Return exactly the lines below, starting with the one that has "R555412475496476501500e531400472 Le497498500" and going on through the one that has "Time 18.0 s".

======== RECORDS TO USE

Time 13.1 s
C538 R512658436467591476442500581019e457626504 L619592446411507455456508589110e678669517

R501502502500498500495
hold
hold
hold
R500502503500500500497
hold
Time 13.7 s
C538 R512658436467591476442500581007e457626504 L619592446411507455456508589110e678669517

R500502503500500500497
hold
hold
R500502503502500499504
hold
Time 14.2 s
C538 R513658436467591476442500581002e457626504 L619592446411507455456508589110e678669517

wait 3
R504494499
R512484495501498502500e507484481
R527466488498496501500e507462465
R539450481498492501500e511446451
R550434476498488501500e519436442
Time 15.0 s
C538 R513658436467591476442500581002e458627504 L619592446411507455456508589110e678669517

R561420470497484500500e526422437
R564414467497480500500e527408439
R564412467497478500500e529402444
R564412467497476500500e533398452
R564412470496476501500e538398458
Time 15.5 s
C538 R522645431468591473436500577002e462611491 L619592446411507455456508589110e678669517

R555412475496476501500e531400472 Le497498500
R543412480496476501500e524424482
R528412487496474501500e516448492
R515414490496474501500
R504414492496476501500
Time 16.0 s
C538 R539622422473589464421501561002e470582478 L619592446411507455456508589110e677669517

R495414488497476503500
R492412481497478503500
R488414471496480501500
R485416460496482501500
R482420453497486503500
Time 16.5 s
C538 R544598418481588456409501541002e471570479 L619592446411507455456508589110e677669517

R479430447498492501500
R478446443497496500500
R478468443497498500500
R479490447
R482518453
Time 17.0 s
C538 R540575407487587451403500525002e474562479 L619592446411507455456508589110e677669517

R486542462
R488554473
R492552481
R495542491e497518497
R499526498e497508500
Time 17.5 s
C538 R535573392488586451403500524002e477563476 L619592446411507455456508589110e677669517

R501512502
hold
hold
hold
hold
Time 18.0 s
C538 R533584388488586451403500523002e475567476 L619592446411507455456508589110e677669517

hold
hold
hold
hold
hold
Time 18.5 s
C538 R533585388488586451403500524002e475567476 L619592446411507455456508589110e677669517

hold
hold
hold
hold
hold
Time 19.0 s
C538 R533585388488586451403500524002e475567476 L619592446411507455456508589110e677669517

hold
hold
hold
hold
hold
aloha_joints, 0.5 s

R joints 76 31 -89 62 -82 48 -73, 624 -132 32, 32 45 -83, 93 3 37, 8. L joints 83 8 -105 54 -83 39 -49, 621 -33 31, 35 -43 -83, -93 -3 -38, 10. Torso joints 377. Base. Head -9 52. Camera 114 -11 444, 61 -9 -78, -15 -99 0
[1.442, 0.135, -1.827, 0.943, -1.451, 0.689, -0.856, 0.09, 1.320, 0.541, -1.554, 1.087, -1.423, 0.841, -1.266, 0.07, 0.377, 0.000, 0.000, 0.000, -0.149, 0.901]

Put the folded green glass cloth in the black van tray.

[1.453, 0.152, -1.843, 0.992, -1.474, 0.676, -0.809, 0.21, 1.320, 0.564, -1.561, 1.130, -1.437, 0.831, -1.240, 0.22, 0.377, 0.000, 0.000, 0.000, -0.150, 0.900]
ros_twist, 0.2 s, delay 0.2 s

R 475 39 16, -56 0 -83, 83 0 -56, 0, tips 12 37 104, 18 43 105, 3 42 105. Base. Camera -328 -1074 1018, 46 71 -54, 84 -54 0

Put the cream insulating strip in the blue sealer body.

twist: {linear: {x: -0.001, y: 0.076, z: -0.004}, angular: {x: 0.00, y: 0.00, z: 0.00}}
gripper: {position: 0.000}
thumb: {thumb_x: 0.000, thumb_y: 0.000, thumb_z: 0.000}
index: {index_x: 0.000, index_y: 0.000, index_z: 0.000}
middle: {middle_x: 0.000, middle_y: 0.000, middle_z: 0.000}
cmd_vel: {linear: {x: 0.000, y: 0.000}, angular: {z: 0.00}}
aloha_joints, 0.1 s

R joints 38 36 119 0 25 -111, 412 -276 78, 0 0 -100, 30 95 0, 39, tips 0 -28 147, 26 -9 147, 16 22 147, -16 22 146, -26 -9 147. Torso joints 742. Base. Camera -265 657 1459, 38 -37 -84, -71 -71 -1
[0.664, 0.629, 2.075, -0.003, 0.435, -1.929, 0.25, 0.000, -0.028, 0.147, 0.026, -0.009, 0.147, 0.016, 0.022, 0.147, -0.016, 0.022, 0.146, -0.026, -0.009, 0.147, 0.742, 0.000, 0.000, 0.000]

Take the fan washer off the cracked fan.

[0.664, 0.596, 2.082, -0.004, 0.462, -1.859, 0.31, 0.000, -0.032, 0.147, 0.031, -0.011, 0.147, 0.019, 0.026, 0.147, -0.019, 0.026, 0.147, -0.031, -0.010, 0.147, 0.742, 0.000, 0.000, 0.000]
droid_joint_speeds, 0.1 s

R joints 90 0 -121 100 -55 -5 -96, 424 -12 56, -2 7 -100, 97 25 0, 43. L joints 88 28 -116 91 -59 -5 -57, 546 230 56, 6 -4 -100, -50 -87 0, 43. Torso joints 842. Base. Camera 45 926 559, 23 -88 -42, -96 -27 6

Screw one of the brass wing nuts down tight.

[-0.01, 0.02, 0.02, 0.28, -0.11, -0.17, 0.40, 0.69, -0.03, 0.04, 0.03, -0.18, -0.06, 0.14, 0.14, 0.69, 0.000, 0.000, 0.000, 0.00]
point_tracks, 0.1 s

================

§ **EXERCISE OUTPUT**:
R555412475496476501500e531400472 Le497498500
R543412480496476501500e524424482
R528412487496474501500e516448492
R515414490496474501500
R504414492496476501500
Time 16.0 s
C538 R539622422473589464421501561002e470582478 L619592446411507455456508589110e677669517

R495414488497476503500
R492412481497478503500
R488414471496480501500
R485416460496482501500
R482420453497486503500
Time 16.5 s
C538 R544598418481588456409501541002e471570479 L619592446411507455456508589110e677669517

R479430447498492501500
R478446443497496500500
R478468443497498500500
R479490447
R482518453
Time 17.0 s
C538 R540575407487587451403500525002e474562479 L619592446411507455456508589110e677669517

R486542462
R488554473
R492552481
R495542491e497518497
R499526498e497508500
Time 17.5 s
C538 R535573392488586451403500524002e477563476 L619592446411507455456508589110e677669517

R501512502
hold
hold
hold
hold
Time 18.0 s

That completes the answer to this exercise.